When families get busy—especially as kids prepare to start school in the fall—it’s easy to let things take priority over healthy eating and purposeful exercise. But it’s important for families to work together to be as healthy as they can be so kids can grow up strong and make good health decisions in the future.
Dr. Natalie Rigelman-Hedberg, a pediatrician at Metropolitan Pediatric Specialists, shares five tips to help your family get in good eating habits.
Plan family meals
Family meals are a comforting ritual for parents and kids. But did you know? Kids who take part in family meals are more likely to eat fruits, vegetables and healthy grains, and are less likely to snack on unhealthy foods. Try to be flexible with family meal times. You may have to eat dinner a little later to accommodate busy teens, or you might have to set aside weekend time to have brunch together.
Beyond planning family meal times, Dr. Rigelman-Hedberg recommends that families plan snack time in advance: “During this unusual time when we are all spending more time in our homes, it can be tempting to snack and graze all day. Remember: A routine of three meals and two healthy snacks per day is best.”
You can also consider identifying set times when the kitchen will and will not be open. During the times in which your kitchen is “open,” try to make sure fresh fruits and veggies are easily accessible.
Stock up on healthy foods
Kids, especially young kids, will mostly eat what is available at home. That’s why it’s important to grocery shop mindfully and make sure you have easy, healthy snacks on hand. Here are some guidelines you can follow:
- Make it easy to choose healthy snacks by keeping nutritious snacks on hand and ready to eat. Some great options include fruits, vegetables, low-fat yogurt, peanut butter and celery, and whole grain crackers with cheese.

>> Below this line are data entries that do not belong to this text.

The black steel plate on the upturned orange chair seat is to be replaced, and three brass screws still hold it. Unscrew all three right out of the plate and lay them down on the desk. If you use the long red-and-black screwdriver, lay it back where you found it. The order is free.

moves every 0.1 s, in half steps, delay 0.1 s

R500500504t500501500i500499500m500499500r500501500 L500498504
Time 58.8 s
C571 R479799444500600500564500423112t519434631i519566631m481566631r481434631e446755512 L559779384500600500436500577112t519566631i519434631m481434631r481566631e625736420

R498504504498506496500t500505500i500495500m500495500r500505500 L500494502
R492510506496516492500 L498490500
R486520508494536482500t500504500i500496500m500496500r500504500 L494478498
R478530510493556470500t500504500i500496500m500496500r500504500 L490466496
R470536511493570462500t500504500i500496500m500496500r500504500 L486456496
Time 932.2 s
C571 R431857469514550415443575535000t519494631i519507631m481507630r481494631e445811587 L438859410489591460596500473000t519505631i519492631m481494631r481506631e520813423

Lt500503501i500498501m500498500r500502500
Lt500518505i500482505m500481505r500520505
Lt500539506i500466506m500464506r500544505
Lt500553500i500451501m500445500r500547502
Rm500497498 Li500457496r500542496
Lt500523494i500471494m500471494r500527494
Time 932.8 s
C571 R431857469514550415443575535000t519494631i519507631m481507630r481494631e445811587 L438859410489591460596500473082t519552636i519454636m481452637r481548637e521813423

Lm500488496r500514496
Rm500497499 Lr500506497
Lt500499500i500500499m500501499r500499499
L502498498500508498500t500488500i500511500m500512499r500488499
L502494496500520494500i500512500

- Serve lean meats and protein with meals, including fish, eggs, beans or nuts.
- Choose whole-grain breads, cereals and crackers because they’re a good source of fiber.
- Limit fat intake by avoiding fried foods. Try using healthier cooking methods like broiling, grilling, roasting and steaming. You should also choose low-fat or nonfat dairy products.
- Limit fast food and low-nutrition snacks like chips and candy. But don’t completely ban these foods! That can lead to binging or overindulgence later on. Treats are OK!
- Limit sugary drinks like soda and fruit-flavored drinks. Try to focus on water or low-fat milk. Save juice for an occasional treat rather than a frequent drink.
Be a role model
The best way to encourage healthy eating is to eat well yourself. Kids will follow the lead of the adults they see every day. So, make sure to eat your fruits and veggies and avoid overindulging on treats to send the right message.
But it’s not just what you eat that kids will follow. It’s also important to be mindful of how you talk about food. Talk to your kids about portions and feeling full—remind them to listen to their bodies so they know when to be done eating. Similarly, remind kids that they should eat when their body tells them they are hungry. Parents who are always dieting or complaining about their bodies can send the wrong message.
Don’t battle over food
Food can easily become a source of conflict. You may want to bargain with or bribe kids to eat healthy or new foods. Here are some tips to avoid food battles:
- Establish a predictable meal and snack schedule.
- Don’t force kids to eat everything that is on their plate if they are full.
- Don’t bribe or reward kids with food.
- Don’t use food as a way to show love.
Get kids involved
Many kids will enjoy deciding what to make for dinner—talk with them about making choices and planning a balanced meal. They may even want to help shop for ingredients or prepare the meal. This can help kids learn to make healthier choices about food. Changes won’t be immediate, but they can help lead to a lifetime of healthy choices!
Healthy eating is an important part of helping kids grow big and strong. But changing eating habits isn’t easy! Whether your child is a picky eater or resistant to change, your pediatrician is here to help. Talk to your provider if you need extra help ensuring your kiddos get all of the nutrients they need.